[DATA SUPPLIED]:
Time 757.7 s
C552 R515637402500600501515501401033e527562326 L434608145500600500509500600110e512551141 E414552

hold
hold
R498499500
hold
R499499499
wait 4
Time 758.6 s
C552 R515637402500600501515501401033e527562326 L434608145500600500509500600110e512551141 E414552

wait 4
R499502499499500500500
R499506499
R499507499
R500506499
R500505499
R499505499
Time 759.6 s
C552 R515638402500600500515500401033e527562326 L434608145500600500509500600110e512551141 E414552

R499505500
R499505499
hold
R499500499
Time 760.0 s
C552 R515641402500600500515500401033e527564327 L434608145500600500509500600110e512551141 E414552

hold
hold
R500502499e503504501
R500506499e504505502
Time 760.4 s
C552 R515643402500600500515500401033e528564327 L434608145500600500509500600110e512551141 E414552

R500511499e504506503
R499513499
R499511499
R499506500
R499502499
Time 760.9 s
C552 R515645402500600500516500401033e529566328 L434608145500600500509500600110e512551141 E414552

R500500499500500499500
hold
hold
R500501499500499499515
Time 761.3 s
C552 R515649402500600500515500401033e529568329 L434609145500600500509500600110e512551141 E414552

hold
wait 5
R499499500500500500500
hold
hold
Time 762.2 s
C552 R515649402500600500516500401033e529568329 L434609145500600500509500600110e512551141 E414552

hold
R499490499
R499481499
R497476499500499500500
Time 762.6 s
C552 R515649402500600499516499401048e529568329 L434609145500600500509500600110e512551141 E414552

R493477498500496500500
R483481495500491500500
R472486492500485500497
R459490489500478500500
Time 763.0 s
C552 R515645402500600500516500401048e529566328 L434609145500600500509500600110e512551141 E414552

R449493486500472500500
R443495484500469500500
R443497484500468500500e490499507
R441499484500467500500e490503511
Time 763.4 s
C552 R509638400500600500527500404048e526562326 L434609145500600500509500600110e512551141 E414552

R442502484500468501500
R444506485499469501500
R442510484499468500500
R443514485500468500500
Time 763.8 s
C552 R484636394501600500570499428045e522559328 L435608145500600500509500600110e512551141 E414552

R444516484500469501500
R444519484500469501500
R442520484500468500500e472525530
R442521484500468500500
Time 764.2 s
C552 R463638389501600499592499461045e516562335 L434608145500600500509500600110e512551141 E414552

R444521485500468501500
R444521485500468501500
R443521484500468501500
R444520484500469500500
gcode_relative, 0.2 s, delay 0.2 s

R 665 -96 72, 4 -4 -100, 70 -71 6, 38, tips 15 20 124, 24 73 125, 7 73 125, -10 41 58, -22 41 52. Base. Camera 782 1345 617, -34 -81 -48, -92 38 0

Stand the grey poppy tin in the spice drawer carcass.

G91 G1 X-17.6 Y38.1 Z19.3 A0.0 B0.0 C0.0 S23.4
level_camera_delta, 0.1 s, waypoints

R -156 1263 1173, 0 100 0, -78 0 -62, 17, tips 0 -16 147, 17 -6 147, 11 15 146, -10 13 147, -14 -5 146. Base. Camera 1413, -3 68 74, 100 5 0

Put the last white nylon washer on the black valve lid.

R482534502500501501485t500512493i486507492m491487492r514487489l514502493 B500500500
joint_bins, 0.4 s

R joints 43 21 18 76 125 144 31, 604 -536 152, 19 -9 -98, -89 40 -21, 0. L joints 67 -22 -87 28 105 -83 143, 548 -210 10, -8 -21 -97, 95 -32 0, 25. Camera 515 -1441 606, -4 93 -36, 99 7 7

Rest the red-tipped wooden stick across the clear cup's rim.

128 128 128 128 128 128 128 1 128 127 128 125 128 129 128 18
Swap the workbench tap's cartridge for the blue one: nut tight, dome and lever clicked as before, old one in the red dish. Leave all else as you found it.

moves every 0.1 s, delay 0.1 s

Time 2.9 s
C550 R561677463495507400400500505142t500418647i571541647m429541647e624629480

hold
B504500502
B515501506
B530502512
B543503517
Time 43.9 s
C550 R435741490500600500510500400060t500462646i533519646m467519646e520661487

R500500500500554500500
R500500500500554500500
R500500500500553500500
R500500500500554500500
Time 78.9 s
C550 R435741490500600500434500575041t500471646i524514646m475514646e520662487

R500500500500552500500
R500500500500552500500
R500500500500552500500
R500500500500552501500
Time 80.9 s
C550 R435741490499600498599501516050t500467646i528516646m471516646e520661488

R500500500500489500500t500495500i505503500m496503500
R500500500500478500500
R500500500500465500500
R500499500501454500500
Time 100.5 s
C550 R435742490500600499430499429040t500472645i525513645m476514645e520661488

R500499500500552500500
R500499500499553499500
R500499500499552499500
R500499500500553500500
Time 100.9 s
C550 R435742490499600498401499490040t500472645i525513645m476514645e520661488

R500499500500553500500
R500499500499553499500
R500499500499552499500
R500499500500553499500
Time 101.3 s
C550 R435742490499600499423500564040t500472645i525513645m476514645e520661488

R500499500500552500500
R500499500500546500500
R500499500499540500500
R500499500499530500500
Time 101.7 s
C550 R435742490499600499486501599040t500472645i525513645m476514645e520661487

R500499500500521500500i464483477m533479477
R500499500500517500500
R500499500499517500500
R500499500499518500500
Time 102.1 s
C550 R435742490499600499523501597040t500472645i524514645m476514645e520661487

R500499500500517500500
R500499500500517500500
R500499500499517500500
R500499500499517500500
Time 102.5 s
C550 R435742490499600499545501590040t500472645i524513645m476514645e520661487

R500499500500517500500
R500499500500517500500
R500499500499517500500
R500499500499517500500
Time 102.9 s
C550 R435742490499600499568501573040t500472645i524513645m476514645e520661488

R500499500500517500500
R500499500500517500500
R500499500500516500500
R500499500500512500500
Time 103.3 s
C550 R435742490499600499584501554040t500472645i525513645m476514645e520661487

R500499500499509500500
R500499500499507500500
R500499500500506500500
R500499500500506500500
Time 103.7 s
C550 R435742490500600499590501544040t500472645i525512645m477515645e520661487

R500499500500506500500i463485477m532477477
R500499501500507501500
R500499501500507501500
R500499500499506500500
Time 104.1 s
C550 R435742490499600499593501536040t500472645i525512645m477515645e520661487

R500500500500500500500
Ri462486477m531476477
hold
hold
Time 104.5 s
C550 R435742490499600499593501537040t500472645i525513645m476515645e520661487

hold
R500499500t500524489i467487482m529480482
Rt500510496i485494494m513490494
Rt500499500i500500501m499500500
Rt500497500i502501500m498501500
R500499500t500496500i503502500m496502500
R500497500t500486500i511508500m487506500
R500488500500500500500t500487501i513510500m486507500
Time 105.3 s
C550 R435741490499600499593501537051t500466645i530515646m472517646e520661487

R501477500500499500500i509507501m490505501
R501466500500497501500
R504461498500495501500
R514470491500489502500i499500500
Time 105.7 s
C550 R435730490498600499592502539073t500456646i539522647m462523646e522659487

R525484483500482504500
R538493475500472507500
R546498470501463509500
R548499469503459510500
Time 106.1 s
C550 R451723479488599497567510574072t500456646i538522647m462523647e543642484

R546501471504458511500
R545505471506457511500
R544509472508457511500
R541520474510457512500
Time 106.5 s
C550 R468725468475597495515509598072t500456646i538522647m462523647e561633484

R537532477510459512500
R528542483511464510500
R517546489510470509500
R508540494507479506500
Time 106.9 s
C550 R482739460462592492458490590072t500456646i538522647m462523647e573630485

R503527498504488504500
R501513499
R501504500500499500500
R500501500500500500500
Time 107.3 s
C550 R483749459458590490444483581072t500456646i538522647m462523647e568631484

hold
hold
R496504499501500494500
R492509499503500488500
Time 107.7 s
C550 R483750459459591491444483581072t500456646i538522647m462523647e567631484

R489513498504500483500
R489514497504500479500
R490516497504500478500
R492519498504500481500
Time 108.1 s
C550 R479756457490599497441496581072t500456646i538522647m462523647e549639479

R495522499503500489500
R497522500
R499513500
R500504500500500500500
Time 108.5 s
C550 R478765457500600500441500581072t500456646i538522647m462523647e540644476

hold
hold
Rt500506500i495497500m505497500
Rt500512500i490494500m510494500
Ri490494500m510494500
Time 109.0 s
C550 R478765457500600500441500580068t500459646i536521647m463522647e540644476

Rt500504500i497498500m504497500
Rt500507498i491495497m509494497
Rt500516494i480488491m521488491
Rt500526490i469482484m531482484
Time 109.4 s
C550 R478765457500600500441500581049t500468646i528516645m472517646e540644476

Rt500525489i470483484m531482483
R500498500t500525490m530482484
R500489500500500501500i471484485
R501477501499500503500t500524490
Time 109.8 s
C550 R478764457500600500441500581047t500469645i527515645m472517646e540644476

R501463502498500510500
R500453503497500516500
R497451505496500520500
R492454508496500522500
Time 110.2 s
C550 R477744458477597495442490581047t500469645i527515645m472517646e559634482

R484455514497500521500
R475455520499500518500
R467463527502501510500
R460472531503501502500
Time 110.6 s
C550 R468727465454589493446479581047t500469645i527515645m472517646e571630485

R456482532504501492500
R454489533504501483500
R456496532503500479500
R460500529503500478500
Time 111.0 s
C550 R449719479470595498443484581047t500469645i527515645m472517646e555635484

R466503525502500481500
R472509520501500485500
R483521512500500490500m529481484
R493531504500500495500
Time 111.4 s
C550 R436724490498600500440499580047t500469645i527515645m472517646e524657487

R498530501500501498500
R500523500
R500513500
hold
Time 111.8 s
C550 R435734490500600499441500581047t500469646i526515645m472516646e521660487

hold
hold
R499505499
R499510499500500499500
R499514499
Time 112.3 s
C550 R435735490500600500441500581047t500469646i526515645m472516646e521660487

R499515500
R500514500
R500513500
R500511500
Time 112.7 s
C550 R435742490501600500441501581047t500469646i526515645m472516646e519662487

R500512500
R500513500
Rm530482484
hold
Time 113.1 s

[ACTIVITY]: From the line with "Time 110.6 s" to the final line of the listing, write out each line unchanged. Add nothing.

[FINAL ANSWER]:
Time 110.6 s
C550 R468727465454589493446479581047t500469645i527515645m472517646e571630485

R456482532504501492500
R454489533504501483500
R456496532503500479500
R460500529503500478500
Time 111.0 s
C550 R449719479470595498443484581047t500469645i527515645m472517646e555635484

R466503525502500481500
R472509520501500485500
R483521512500500490500m529481484
R493531504500500495500
Time 111.4 s
C550 R436724490498600500440499580047t500469645i527515645m472517646e524657487

R498530501500501498500
R500523500
R500513500
hold
Time 111.8 s
C550 R435734490500600499441500581047t500469646i526515645m472516646e521660487

hold
hold
R499505499
R499510499500500499500
R499514499
Time 112.3 s
C550 R435735490500600500441500581047t500469646i526515645m472516646e521660487

R499515500
R500514500
R500513500
R500511500
Time 112.7 s
C550 R435742490501600500441501581047t500469646i526515645m472516646e519662487

R500512500
R500513500
Rm530482484
hold
Time 113.1 s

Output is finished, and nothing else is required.